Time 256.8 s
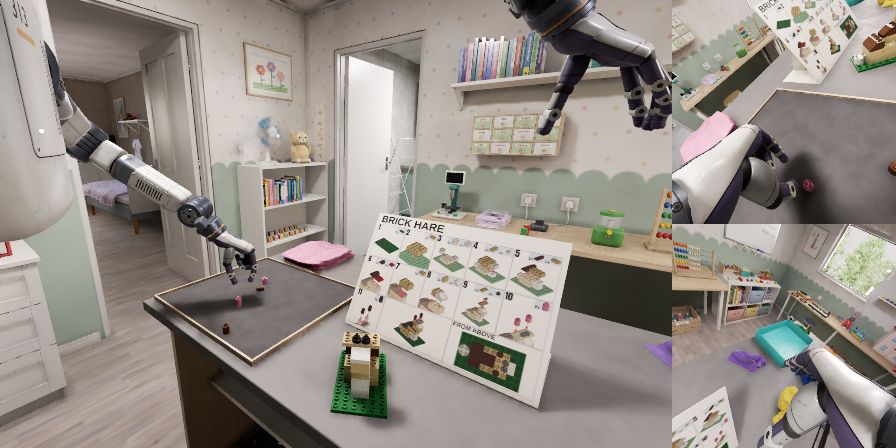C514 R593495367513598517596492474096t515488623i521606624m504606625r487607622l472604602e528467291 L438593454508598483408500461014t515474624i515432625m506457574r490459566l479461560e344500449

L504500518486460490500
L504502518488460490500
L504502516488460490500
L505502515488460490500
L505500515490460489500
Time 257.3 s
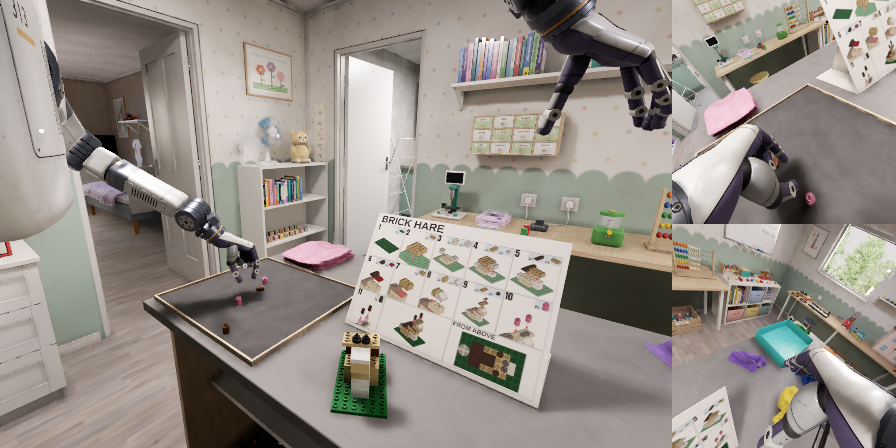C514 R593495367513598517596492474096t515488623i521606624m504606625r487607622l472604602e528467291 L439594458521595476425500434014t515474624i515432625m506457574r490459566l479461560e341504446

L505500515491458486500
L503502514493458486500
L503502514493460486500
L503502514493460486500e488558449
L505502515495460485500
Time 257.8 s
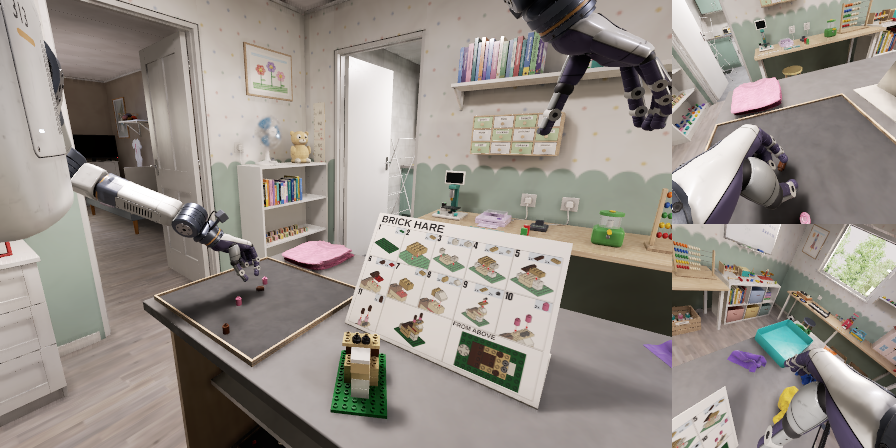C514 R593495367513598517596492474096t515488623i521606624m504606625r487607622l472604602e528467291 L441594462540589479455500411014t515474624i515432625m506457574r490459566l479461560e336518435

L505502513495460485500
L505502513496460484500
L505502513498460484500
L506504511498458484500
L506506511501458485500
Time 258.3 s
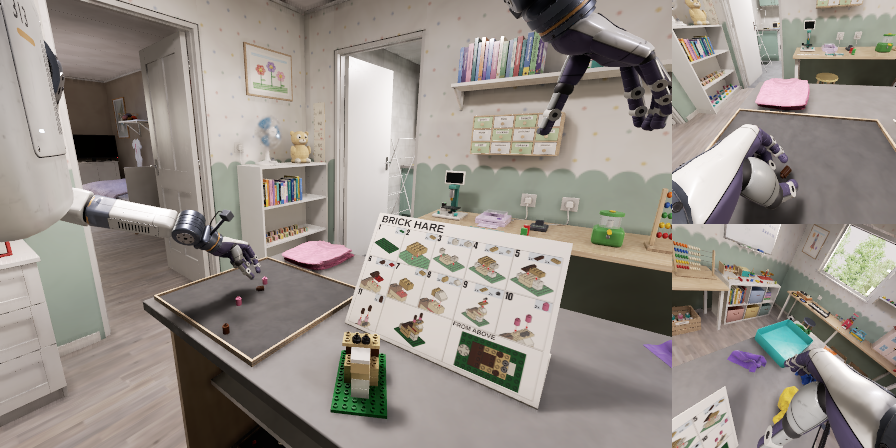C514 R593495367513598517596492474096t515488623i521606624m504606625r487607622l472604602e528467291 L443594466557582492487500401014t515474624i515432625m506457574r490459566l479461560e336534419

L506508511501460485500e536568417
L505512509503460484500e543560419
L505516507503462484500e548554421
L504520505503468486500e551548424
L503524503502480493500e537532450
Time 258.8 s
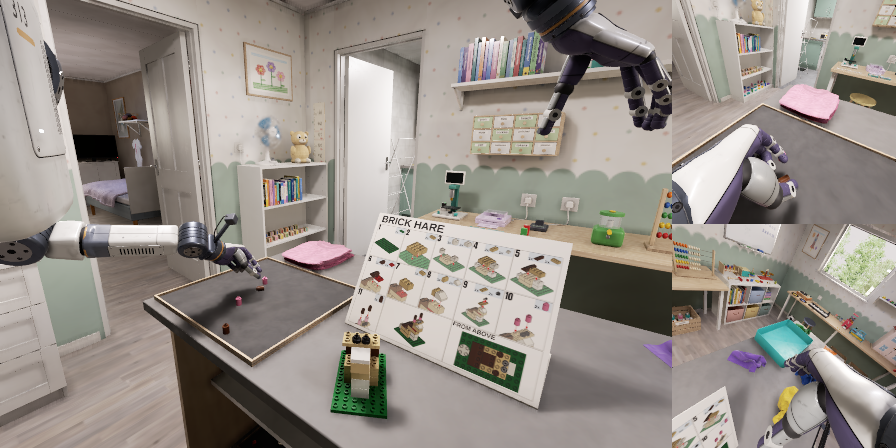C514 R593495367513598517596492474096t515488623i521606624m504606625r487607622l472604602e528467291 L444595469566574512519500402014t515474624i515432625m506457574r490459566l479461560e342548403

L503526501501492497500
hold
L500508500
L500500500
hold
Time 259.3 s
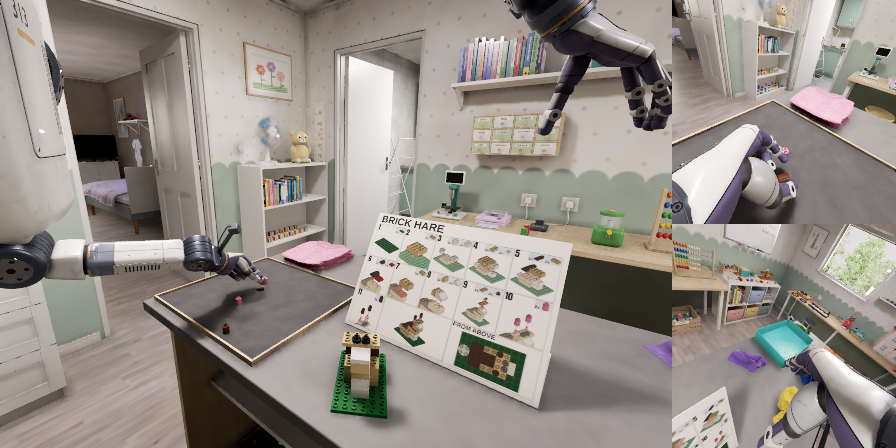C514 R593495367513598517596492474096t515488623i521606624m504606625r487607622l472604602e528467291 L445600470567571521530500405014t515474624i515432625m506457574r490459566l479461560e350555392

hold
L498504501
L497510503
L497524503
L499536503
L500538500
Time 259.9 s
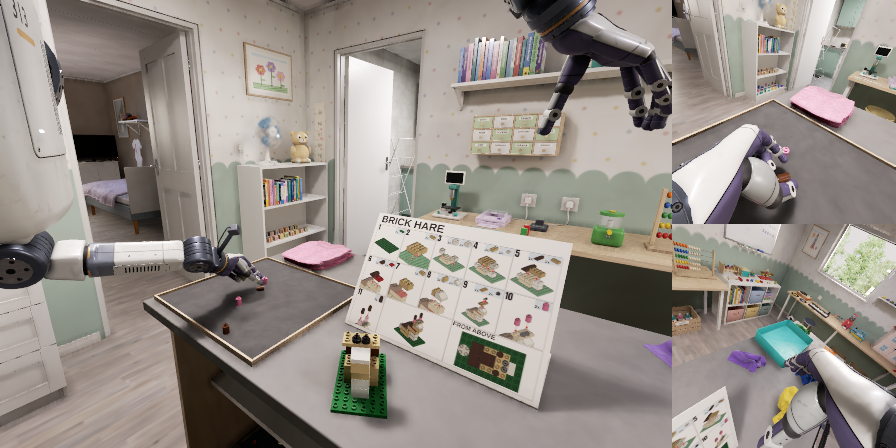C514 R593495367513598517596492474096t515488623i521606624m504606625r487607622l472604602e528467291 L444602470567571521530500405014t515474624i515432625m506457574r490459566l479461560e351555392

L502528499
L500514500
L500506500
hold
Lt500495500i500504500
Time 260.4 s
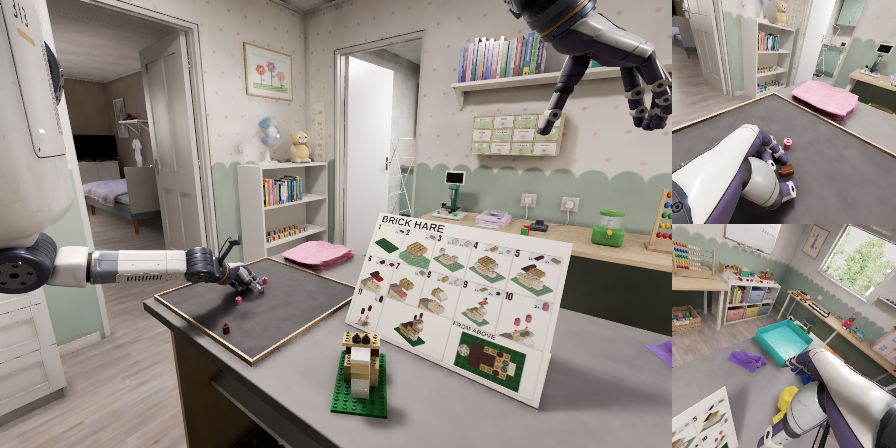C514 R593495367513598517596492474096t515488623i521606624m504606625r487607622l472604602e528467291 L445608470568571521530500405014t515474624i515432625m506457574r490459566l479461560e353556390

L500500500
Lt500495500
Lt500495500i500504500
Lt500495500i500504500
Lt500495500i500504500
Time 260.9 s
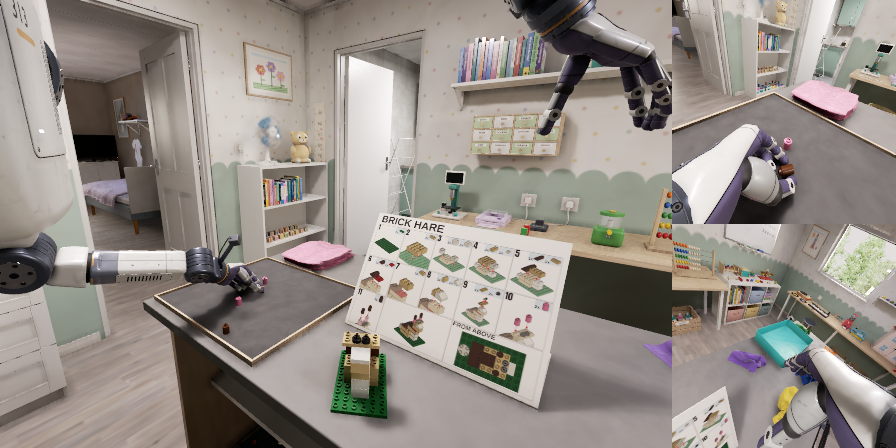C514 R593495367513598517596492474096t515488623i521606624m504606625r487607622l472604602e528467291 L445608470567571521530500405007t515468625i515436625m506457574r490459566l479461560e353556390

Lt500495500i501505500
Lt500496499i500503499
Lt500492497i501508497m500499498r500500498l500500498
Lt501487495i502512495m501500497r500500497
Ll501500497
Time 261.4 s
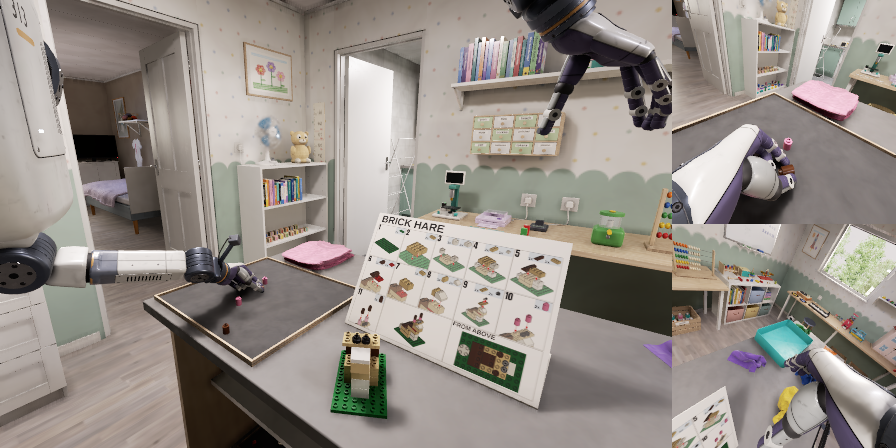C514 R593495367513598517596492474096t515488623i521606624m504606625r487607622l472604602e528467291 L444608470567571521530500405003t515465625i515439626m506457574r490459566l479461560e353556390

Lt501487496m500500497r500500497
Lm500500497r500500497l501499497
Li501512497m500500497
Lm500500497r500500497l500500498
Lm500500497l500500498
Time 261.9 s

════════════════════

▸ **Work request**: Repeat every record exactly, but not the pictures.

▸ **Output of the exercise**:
Time 256.8 s
C514 R593495367513598517596492474096t515488623i521606624m504606625r487607622l472604602e528467291 L438593454508598483408500461014t515474624i515432625m506457574r490459566l479461560e344500449

L504500518486460490500
L504502518488460490500
L504502516488460490500
L505502515488460490500
L505500515490460489500
Time 257.3 s
C514 R593495367513598517596492474096t515488623i521606624m504606625r487607622l472604602e528467291 L439594458521595476425500434014t515474624i515432625m506457574r490459566l479461560e341504446

L505500515491458486500
L503502514493458486500
L503502514493460486500
L503502514493460486500e488558449
L505502515495460485500
Time 257.8 s
C514 R593495367513598517596492474096t515488623i521606624m504606625r487607622l472604602e528467291 L441594462540589479455500411014t515474624i515432625m506457574r490459566l479461560e336518435

L505502513495460485500
L505502513496460484500
L505502513498460484500
L506504511498458484500
L506506511501458485500
Time 258.3 s
C514 R593495367513598517596492474096t515488623i521606624m504606625r487607622l472604602e528467291 L443594466557582492487500401014t515474624i515432625m506457574r490459566l479461560e336534419

L506508511501460485500e536568417
L505512509503460484500e543560419
L505516507503462484500e548554421
L504520505503468486500e551548424
L503524503502480493500e537532450
Time 258.8 s
C514 R593495367513598517596492474096t515488623i521606624m504606625r487607622l472604602e528467291 L444595469566574512519500402014t515474624i515432625m506457574r490459566l479461560e342548403

L503526501501492497500
hold
L500508500
L500500500
hold
Time 259.3 s
C514 R593495367513598517596492474096t515488623i521606624m504606625r487607622l472604602e528467291 L445600470567571521530500405014t515474624i515432625m506457574r490459566l479461560e350555392

hold
L498504501
L497510503
L497524503
L499536503
L500538500
Time 259.9 s
C514 R593495367513598517596492474096t515488623i521606624m504606625r487607622l472604602e528467291 L444602470567571521530500405014t515474624i515432625m506457574r490459566l479461560e351555392

L502528499
L500514500
L500506500
hold
Lt500495500i500504500
Time 260.4 s
C514 R593495367513598517596492474096t515488623i521606624m504606625r487607622l472604602e528467291 L445608470568571521530500405014t515474624i515432625m506457574r490459566l479461560e353556390

L500500500
Lt500495500
Lt500495500i500504500
Lt500495500i500504500
Lt500495500i500504500
Time 260.9 s
C514 R593495367513598517596492474096t515488623i521606624m504606625r487607622l472604602e528467291 L445608470567571521530500405007t515468625i515436625m506457574r490459566l479461560e353556390

Lt500495500i501505500
Lt500496499i500503499
Lt500492497i501508497m500499498r500500498l500500498
Lt501487495i502512495m501500497r500500497
Ll501500497
Time 261.4 s
C514 R593495367513598517596492474096t515488623i521606624m504606625r487607622l472604602e528467291 L444608470567571521530500405003t515465625i515439626m506457574r490459566l479461560e353556390

Lt501487496m500500497r500500497
Lm500500497r500500497l501499497
Li501512497m500500497
Lm500500497r500500497l500500498
Lm500500497l500500498
Time 261.9 s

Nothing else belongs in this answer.